UDC 669.14.293:621.785:669.187.26:629.5
Development of Manufacturing Technology for High-Strength Hull Steel Reducing Production Cycle and Providing High-Quality Sheets
Valerii G. MILYUTS1, Viktor V. TSUKANOV1», Evgenii I. PRYAKHIN2, Larisa B. NIKITINA1
1 NRC «Kurchatov Institute» - CRISM «Prometey», Saint-Petersburg, Russia
2 Saint-Petersburg Mining University, Saint-Petersburg, Russia
The article presents the results of scientific research and industrial experiments aimed at the development of technology to reduce the production cycle of high-strength hull steel. The technology includes an improved reduced heat treatment of ingots made using rare-earth metals and uphill teeming of large sheet ingots.
The proposed technology for the preliminary heat treatment of ingots eliminates the high-temperature phase re-crystallization operation, which is unnecessary, according to the authors, since it does not allow partial crushing (grinding) of the metal dendritic structure and homogenization. When using the proposed technology of reduced pre-treatment, phase and structural stresses are sharply reduced. Experiments have shown that the modification of steel with rare-earth metals has a positive effect on the crystallization of ingots, changing the macro- and microstructure of alloy steel.
The developed manufacturing technology of high-strength hull steel provides a high level of sheet quality and a reduction in the production cycle time by 10-12 %.
Key words: high strength hull steel; heat treatment of ingots; uphill teeming of sheet ingots; rare earth metals; sheet quality; mechanical properties; production cycle length.
How to cite this article: Milyuts V.G., Tsukanov V.V., Pryakhin E.I., Nikitina L.B. Development of Manufacturing Technology for High-Strength Hull Steel Reducing Production Cycle and Providing High-Quality Sheets. Journal of Mining Institute. 2019. Vol. 239, p. 536-543. DOI: 10.31897/PMI.2019.5.536
Introduction. Large weight forging ingots for the production of high-strength hull steel sheets are produced at OJSC «OMZ-Spets Stal» by smelting steel in a DSP-120 electric arc furnace using out-of-furnace refining, vacuum treatment and uphill teeming under slag-forming mixtures with the protection of an argon metal stream. Due to the low hot deformability of forging ingots of high-strength steel, the technology uses preliminary heat treatment (PHT) of ingots [8-10, 12].

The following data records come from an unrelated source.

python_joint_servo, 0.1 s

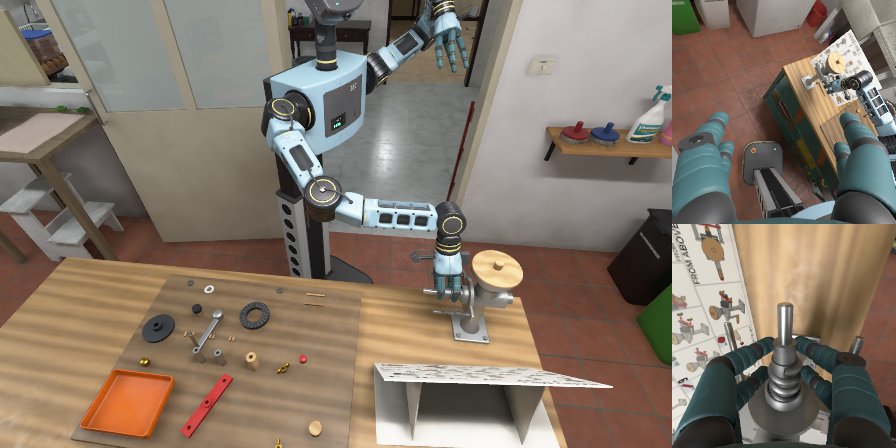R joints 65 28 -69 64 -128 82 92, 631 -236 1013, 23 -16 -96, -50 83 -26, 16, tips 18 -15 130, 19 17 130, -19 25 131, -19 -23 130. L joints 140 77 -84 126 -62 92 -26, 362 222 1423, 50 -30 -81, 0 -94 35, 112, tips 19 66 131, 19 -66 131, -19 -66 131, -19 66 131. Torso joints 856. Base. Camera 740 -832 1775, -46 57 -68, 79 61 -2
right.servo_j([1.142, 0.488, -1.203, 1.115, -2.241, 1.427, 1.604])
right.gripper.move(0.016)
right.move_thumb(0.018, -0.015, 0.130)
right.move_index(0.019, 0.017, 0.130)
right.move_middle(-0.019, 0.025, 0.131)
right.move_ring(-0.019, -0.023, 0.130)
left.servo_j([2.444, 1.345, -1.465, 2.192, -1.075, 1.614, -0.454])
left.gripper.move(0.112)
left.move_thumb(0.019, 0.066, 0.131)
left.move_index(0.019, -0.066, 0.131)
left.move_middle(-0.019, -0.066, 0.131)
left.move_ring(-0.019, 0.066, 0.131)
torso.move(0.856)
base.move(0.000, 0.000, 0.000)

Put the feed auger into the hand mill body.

As a result of the application of this technology, a level of quality of sheet metal is ensured that meets the requirements of technical documentation and high hot deformability of ingots without sorting at the forge. At the same time, the production cycle of case steel is characterized by a considerable duration. It often limits the production capabilities of the enterprise due to the high workload of technological equipment when fulfilling orders of shipyards. In this regard, in recent years, the relevance of research work aimed at the development and development of technology to reduce the duration of the manufacturing processes of high-strength hull steel and high-quality products has significantly increased.
This paper presents the results of scientific research and industrial experiments performed to achieve this purpose in 2012-2016.
The challenge was met by solving the following issues:
• Improving the PHT technology for ingots of high-strength hull steel smelted using rare-earth metals (REM).
• Mastering uphill teeming of large sheet ingots, the use of which significantly reduces the production cycle as a result of eliminating further processing - forging ingots into slabs.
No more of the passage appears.